El tono elegiaco pastoral -que diría Hamlet- , con notas horacianas y waldenianas ("el bosque purifica", "cuando los árboles mudan las hojas en Vermont es uno de los pocos acontecimientos en la vida que resultan imposibles de sobreestimar", "los oficios artesanales florecen en Vermont porque crecen en una atmósfera de virtud"), se alterna con la ironía y el humor. Late detrás un gran tema, el del carácter nacional, el del sentimiento de comunidad, con el añadido del trauma del 11-S, junto a una crítica radical a la Administración y la plutocracia americanas.

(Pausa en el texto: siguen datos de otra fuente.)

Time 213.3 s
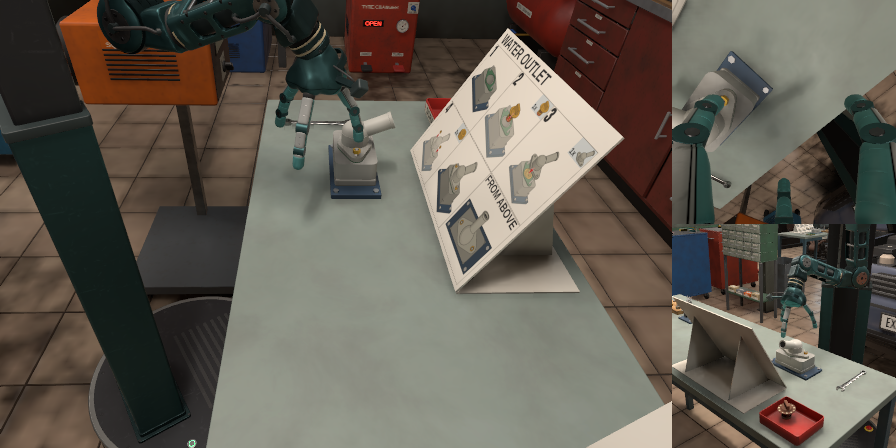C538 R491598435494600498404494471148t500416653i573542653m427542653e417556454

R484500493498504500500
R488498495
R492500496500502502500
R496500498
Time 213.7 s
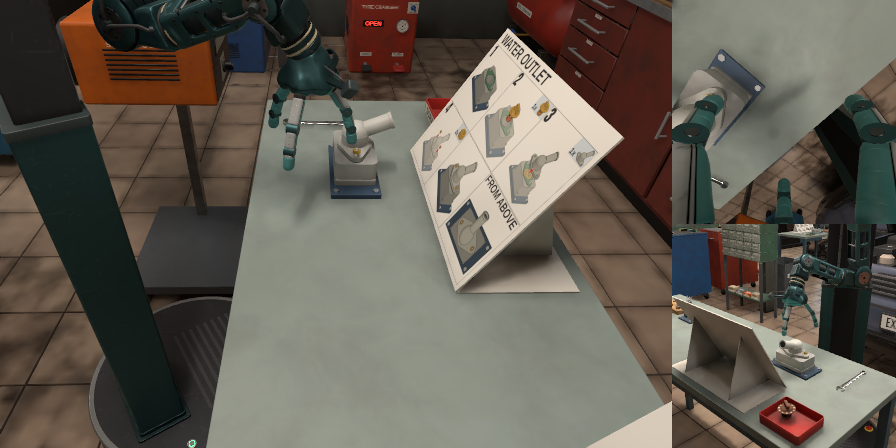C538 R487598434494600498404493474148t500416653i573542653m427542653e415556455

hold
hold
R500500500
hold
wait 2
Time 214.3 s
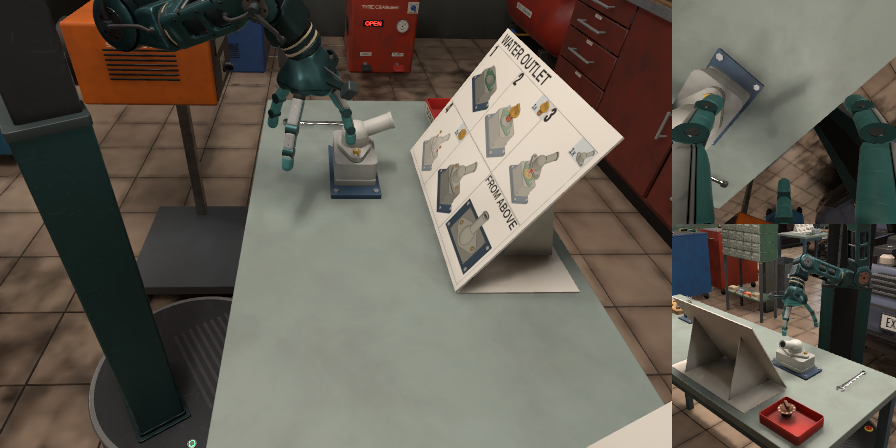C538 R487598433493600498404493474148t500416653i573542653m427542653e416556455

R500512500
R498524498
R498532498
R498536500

Oliver Sacks se embarcó en 2000 en un viaje a Oaxaca con los miembros de American Fern Society, consagrada al estudio de los helechos, como un afectado más de la pteridomanía, la pasión por esos vegetales. En la zona de Oaxaca, incluido Itxlán, se encuentran más de setecientas especies, y Sacks disfruta como uno más de la excursión -que ofrece otros muchos atractivos culturales y paisajísticos-, pero seguramente por deformación profesional no puede dejar a la vez de analizar al grupo (en el que hay, anota, dos parejas lesbianas y una gay) y a sus miembros, él incluido. El resultado es un libro muy divertido, lleno de curiosidades científicas -la sutil reproducción de las criptógamas, las plantas alucinógenas de México, la semilla de ricino, cuyo veneno es mil veces más tóxico que el de la cobra- y del que pervive en la mente del lector la imagen de esos fanáticos de los helechos en su correría vegetal mexicana entre un paisaje sembrado de escrofularias y lobelias. Uno no deja de admirarlos, aunque hay que reconocer que es difícil comulgar con sus placeres: "Una parte del goce que uno obtiene al recoger helechos", recalca Sacks, "consiste en dar la vuelta a los frondes fértiles y examinarles los esporangios".